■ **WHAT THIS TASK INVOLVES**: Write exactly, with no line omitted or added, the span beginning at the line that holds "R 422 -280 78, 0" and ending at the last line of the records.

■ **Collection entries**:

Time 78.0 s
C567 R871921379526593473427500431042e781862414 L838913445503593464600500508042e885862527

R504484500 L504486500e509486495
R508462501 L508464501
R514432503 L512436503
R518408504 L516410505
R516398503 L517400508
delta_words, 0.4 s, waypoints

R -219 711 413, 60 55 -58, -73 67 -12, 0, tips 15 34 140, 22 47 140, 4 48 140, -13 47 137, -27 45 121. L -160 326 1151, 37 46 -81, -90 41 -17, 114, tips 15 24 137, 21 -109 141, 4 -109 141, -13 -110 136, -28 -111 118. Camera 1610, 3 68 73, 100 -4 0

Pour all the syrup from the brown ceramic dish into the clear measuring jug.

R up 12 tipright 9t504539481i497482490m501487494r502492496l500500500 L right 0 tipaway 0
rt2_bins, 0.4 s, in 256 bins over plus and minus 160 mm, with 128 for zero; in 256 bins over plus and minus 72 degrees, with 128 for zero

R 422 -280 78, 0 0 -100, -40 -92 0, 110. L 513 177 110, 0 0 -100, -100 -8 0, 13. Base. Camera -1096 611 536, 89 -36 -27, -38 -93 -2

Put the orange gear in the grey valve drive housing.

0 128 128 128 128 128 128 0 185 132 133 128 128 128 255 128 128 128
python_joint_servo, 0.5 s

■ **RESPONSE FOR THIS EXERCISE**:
R 422 -280 78, 0 0 -100, -40 -92 0, 110. L 513 177 110, 0 0 -100, -100 -8 0, 13. Base. Camera -1096 611 536, 89 -36 -27, -38 -93 -2

Put the orange gear in the grey valve drive housing.

0 128 128 128 128 128 128 0 185 132 133 128 128 128 255 128 128 128
python_joint_servo, 0.5 s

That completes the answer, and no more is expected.